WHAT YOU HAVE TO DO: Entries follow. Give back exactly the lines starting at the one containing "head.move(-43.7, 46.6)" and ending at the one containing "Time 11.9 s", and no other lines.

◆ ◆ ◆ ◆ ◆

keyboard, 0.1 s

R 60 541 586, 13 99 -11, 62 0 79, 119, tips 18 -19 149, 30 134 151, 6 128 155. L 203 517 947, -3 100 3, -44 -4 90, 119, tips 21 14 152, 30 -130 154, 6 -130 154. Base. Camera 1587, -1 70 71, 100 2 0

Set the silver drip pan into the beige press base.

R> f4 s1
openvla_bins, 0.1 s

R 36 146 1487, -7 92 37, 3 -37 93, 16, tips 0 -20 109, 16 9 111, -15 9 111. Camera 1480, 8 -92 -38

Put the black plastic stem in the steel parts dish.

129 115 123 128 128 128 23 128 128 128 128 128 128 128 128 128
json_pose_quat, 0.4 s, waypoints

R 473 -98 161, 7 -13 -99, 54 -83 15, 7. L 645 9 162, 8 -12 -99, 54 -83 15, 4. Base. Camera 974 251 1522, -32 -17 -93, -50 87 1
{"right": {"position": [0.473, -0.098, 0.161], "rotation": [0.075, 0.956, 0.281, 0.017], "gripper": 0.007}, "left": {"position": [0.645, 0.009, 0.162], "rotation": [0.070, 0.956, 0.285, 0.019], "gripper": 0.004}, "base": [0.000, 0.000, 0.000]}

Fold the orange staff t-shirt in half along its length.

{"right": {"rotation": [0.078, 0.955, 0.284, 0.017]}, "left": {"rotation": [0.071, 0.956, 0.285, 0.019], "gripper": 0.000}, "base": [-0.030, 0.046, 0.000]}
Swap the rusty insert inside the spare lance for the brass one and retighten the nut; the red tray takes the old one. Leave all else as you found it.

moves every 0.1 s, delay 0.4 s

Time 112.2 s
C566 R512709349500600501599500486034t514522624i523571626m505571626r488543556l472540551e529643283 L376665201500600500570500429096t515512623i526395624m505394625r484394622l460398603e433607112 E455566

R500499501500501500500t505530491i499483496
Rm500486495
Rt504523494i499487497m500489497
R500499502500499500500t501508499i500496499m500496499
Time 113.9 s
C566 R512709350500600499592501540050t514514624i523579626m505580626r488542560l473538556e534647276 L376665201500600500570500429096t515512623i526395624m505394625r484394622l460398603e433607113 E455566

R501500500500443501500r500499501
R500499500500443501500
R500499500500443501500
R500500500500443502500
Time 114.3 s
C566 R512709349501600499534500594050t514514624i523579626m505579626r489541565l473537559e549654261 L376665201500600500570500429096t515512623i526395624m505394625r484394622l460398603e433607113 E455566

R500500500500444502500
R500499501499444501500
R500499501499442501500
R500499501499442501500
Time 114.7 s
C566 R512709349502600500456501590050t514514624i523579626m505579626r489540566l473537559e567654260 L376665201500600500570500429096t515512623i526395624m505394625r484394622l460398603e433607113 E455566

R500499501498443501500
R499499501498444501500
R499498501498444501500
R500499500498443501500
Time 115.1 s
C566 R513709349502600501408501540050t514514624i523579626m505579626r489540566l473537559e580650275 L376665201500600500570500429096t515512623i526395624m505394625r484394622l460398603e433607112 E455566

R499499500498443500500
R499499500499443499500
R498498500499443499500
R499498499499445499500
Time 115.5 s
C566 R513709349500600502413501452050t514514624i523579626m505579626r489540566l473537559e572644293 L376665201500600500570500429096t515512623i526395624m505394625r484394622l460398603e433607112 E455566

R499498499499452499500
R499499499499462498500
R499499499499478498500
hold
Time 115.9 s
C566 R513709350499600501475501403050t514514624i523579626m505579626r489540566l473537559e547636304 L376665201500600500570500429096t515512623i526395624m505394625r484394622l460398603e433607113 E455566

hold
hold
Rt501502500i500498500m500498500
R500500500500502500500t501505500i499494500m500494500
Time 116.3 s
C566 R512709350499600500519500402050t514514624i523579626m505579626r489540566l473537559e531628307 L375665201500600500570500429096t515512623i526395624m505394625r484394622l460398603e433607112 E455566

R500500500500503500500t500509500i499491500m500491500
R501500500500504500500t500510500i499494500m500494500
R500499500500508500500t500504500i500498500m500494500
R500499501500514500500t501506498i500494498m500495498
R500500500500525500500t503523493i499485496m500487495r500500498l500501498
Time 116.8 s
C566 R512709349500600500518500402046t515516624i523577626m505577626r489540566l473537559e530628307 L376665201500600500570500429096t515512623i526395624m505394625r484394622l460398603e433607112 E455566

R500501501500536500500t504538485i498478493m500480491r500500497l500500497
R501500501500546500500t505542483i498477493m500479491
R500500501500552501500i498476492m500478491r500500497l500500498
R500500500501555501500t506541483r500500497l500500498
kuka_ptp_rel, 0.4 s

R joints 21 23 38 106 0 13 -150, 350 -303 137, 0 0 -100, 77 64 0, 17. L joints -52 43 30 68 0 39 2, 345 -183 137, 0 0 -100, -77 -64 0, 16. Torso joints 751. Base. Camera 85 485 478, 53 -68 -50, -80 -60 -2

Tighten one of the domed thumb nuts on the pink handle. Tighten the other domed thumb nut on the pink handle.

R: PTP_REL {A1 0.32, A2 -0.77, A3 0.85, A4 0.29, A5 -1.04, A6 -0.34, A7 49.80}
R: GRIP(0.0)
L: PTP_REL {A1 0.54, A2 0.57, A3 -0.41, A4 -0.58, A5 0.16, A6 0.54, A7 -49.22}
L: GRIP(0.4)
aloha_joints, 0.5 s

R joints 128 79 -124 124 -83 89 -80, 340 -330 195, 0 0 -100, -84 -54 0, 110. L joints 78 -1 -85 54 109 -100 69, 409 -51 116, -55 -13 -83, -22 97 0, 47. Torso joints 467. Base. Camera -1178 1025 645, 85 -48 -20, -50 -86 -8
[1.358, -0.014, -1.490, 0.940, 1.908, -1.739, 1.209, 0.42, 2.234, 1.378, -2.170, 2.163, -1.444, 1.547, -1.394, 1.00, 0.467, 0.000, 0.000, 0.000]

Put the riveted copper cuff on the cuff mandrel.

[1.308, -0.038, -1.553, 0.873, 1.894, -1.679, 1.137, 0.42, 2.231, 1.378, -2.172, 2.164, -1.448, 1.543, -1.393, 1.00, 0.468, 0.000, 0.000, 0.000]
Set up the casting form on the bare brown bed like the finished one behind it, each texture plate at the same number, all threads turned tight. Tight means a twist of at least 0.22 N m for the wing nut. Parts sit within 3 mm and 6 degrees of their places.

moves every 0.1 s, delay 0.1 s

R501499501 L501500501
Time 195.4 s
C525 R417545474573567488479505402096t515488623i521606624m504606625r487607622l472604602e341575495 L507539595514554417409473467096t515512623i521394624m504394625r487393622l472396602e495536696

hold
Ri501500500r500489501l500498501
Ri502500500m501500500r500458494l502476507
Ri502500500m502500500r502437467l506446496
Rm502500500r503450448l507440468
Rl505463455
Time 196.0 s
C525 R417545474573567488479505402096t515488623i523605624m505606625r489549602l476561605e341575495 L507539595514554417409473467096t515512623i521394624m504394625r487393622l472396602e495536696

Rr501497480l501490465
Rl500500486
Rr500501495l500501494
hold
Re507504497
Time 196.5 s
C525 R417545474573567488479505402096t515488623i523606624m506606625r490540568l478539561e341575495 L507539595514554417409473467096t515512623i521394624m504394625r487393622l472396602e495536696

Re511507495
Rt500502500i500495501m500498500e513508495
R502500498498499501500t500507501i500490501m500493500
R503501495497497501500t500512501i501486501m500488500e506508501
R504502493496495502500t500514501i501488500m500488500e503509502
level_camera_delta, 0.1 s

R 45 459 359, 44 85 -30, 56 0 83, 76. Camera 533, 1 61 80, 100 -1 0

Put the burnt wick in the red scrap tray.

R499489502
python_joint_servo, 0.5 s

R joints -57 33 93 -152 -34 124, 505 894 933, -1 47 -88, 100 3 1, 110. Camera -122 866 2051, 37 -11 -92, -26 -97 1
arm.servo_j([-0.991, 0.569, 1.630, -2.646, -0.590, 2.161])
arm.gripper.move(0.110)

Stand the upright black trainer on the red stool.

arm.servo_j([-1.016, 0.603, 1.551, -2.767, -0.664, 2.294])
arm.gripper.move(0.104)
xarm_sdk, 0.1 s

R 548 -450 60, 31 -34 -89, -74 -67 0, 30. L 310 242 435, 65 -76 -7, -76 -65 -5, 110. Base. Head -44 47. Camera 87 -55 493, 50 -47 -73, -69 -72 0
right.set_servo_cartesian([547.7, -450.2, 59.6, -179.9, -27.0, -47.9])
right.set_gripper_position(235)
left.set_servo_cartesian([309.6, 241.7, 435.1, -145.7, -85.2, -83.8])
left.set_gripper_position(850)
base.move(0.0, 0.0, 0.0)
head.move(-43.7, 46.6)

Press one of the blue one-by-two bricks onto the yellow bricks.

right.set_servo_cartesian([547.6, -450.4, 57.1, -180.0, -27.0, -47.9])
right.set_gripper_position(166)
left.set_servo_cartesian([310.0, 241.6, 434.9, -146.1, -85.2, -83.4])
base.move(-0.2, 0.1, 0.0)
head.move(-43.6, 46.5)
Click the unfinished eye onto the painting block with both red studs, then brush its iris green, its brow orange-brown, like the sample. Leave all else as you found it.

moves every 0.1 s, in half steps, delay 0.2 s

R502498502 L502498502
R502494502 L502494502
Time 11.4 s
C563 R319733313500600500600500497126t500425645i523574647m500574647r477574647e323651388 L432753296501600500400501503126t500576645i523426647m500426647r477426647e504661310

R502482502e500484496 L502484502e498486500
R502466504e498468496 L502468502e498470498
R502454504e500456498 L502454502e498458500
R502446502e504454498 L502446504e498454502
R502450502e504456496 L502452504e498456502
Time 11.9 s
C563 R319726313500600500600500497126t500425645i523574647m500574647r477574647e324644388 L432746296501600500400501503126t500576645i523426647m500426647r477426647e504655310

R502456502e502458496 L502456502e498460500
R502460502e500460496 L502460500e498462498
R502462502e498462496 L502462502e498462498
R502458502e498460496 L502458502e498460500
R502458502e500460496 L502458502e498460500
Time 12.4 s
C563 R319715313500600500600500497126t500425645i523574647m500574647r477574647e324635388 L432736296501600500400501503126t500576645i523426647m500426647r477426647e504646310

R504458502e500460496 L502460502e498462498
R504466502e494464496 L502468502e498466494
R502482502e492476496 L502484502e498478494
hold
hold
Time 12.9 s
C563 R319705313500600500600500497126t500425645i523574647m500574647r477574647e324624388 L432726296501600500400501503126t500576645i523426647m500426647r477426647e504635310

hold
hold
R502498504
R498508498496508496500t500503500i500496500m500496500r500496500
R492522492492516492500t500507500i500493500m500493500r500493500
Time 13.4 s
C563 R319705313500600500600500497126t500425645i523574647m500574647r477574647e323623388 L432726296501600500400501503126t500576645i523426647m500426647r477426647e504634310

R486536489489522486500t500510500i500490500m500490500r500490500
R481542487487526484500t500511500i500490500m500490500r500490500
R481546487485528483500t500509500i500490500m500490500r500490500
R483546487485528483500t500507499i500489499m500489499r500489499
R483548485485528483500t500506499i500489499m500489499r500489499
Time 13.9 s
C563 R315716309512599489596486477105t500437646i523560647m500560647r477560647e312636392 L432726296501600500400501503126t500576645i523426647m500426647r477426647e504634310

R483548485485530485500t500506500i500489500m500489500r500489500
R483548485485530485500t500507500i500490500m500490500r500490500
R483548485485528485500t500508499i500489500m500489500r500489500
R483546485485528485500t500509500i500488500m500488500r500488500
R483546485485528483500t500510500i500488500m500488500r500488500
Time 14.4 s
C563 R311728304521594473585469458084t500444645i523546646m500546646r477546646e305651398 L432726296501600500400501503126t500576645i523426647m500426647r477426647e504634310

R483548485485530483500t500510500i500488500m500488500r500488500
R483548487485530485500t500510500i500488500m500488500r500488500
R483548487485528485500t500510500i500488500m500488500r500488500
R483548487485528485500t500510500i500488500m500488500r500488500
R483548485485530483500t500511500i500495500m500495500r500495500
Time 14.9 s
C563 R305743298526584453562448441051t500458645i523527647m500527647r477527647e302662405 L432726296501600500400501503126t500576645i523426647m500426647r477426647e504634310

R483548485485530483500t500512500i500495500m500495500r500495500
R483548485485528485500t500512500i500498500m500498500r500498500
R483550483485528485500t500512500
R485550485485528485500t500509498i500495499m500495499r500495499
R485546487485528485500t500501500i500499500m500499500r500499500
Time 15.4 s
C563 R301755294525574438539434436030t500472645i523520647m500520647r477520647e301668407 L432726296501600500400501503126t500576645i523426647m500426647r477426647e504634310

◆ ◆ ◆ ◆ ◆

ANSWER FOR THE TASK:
head.move(-43.7, 46.6)

Press one of the blue one-by-two bricks onto the yellow bricks.

right.set_servo_cartesian([547.6, -450.4, 57.1, -180.0, -27.0, -47.9])
right.set_gripper_position(166)
left.set_servo_cartesian([310.0, 241.6, 434.9, -146.1, -85.2, -83.4])
base.move(-0.2, 0.1, 0.0)
head.move(-43.6, 46.5)
Click the unfinished eye onto the painting block with both red studs, then brush its iris green, its brow orange-brown, like the sample. Leave all else as you found it.

moves every 0.1 s, in half steps, delay 0.2 s

R502498502 L502498502
R502494502 L502494502
Time 11.4 s
C563 R319733313500600500600500497126t500425645i523574647m500574647r477574647e323651388 L432753296501600500400501503126t500576645i523426647m500426647r477426647e504661310

R502482502e500484496 L502484502e498486500
R502466504e498468496 L502468502e498470498
R502454504e500456498 L502454502e498458500
R502446502e504454498 L502446504e498454502
R502450502e504456496 L502452504e498456502
Time 11.9 s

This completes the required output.